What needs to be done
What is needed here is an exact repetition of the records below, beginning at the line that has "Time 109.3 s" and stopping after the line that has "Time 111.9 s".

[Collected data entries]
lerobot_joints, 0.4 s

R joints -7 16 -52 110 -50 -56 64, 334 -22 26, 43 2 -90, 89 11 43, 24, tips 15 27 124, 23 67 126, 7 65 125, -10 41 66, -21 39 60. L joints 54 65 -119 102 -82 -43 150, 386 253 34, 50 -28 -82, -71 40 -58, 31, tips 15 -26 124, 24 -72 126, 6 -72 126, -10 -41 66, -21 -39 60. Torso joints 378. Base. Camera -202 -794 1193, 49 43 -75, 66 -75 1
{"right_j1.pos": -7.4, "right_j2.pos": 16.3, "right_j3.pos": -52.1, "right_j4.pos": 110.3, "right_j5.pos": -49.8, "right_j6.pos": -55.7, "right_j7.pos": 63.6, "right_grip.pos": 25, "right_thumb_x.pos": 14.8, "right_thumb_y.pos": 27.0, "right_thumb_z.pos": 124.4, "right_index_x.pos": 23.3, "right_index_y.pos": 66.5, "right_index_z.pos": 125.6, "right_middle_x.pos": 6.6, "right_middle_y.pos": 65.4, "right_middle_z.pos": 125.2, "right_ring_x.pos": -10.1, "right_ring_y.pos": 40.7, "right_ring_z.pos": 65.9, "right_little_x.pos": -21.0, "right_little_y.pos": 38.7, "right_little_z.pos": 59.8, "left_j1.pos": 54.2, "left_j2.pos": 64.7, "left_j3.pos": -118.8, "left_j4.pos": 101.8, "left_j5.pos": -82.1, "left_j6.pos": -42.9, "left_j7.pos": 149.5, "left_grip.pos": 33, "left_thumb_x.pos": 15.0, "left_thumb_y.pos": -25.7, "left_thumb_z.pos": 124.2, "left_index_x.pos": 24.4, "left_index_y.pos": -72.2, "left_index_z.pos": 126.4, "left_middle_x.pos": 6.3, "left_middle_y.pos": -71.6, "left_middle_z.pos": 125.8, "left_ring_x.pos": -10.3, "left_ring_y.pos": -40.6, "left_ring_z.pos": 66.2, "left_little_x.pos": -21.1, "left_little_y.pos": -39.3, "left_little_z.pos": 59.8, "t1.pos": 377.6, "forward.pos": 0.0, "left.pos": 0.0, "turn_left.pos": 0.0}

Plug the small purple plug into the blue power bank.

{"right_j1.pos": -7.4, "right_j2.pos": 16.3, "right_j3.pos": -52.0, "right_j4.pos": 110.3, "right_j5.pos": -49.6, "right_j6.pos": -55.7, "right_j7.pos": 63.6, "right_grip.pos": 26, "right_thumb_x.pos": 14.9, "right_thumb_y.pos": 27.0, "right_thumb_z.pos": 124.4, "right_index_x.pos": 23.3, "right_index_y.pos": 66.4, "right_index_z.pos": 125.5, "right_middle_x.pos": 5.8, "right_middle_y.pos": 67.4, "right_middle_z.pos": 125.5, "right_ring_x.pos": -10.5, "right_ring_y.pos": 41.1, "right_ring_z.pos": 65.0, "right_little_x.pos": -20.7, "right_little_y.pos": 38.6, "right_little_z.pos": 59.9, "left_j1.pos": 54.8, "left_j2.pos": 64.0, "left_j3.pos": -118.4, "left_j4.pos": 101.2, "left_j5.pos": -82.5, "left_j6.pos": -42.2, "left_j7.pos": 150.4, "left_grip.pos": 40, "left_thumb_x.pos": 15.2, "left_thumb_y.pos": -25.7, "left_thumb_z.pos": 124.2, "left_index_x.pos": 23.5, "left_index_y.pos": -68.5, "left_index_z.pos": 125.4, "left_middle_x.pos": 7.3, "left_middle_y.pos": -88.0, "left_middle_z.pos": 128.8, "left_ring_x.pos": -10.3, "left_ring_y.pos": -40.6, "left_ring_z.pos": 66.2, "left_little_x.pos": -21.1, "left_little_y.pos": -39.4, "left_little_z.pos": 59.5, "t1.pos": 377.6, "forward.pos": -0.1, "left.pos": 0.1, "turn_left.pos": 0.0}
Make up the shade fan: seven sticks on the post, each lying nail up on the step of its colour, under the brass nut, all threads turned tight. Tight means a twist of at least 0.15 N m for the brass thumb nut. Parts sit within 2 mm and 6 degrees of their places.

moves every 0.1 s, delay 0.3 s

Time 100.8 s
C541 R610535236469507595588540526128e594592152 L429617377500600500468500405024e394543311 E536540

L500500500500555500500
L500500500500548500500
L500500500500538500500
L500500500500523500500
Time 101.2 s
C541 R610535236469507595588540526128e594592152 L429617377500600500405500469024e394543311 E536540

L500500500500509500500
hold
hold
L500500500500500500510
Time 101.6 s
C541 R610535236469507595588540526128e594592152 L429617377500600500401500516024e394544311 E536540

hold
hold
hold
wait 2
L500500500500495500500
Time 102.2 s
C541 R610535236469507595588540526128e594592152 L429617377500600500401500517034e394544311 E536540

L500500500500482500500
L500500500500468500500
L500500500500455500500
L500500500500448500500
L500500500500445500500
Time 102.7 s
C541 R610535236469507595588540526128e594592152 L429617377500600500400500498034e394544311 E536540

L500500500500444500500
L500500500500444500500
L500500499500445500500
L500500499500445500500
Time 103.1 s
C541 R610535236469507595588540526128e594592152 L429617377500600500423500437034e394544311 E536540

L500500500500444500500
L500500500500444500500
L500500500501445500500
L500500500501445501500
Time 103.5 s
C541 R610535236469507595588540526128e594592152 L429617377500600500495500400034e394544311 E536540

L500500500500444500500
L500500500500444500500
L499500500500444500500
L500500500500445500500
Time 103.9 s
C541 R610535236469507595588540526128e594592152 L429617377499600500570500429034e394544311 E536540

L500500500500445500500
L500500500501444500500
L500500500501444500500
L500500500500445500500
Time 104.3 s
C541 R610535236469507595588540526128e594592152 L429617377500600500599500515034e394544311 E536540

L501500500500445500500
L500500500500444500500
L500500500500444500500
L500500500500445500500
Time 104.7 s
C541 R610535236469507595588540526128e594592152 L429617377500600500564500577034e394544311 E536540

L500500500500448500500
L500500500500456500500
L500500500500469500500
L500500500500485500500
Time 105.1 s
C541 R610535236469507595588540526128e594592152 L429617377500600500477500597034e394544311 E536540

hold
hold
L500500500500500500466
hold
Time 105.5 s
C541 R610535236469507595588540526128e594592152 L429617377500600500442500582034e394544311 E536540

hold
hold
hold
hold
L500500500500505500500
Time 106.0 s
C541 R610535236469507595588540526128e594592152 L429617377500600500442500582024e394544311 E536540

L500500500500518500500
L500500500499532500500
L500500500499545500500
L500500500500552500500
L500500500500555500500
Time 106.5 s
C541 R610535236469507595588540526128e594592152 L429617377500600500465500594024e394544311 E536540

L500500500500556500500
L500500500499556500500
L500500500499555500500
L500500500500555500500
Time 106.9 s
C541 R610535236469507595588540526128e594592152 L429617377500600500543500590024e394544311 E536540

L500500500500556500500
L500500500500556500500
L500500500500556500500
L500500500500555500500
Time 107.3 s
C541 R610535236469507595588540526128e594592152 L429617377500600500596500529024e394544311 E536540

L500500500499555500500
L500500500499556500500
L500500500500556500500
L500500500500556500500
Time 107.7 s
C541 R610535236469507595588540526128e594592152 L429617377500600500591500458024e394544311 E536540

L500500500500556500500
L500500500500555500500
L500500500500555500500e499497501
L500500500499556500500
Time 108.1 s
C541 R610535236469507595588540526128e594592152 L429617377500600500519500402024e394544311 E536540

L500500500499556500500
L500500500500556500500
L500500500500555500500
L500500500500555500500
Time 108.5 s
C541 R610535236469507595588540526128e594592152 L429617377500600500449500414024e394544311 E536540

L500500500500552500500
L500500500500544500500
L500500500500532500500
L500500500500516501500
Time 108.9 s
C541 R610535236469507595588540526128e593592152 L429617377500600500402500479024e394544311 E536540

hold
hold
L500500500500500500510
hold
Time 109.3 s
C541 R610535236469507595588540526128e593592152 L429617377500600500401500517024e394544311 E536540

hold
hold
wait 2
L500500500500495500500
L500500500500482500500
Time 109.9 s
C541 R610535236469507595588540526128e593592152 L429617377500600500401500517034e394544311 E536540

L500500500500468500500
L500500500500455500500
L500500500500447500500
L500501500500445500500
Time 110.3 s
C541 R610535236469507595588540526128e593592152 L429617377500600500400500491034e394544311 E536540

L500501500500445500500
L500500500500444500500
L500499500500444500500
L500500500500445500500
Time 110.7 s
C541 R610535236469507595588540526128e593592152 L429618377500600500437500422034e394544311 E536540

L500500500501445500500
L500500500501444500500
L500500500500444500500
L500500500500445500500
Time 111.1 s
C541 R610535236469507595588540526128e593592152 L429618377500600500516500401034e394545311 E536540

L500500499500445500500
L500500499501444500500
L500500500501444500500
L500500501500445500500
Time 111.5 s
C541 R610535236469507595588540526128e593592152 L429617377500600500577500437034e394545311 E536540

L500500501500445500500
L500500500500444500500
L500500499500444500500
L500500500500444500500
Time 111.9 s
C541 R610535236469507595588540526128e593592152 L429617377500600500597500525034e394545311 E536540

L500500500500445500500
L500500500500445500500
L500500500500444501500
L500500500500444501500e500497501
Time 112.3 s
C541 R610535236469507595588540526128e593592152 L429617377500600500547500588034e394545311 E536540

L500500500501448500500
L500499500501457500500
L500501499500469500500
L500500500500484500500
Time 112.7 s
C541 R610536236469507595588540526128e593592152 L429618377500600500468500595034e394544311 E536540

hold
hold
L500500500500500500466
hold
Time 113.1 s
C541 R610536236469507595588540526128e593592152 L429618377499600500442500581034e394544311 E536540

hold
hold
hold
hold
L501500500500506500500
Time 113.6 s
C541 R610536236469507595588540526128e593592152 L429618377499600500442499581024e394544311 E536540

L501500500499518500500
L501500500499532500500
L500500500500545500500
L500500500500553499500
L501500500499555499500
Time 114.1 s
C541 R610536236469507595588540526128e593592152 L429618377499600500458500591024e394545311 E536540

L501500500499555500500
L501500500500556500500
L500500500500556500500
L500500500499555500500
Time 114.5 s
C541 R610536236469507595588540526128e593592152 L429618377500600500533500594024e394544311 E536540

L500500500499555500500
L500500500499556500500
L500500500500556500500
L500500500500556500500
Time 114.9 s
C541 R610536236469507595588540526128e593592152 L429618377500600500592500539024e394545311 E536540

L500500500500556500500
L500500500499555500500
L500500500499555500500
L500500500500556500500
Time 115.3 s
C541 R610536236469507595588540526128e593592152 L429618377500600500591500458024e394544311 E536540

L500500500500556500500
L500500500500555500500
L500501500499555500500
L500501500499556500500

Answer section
Time 109.3 s
C541 R610535236469507595588540526128e593592152 L429617377500600500401500517024e394544311 E536540

hold
hold
wait 2
L500500500500495500500
L500500500500482500500
Time 109.9 s
C541 R610535236469507595588540526128e593592152 L429617377500600500401500517034e394544311 E536540

L500500500500468500500
L500500500500455500500
L500500500500447500500
L500501500500445500500
Time 110.3 s
C541 R610535236469507595588540526128e593592152 L429617377500600500400500491034e394544311 E536540

L500501500500445500500
L500500500500444500500
L500499500500444500500
L500500500500445500500
Time 110.7 s
C541 R610535236469507595588540526128e593592152 L429618377500600500437500422034e394544311 E536540

L500500500501445500500
L500500500501444500500
L500500500500444500500
L500500500500445500500
Time 111.1 s
C541 R610535236469507595588540526128e593592152 L429618377500600500516500401034e394545311 E536540

L500500499500445500500
L500500499501444500500
L500500500501444500500
L500500501500445500500
Time 111.5 s
C541 R610535236469507595588540526128e593592152 L429617377500600500577500437034e394545311 E536540

L500500501500445500500
L500500500500444500500
L500500499500444500500
L500500500500444500500
Time 111.9 s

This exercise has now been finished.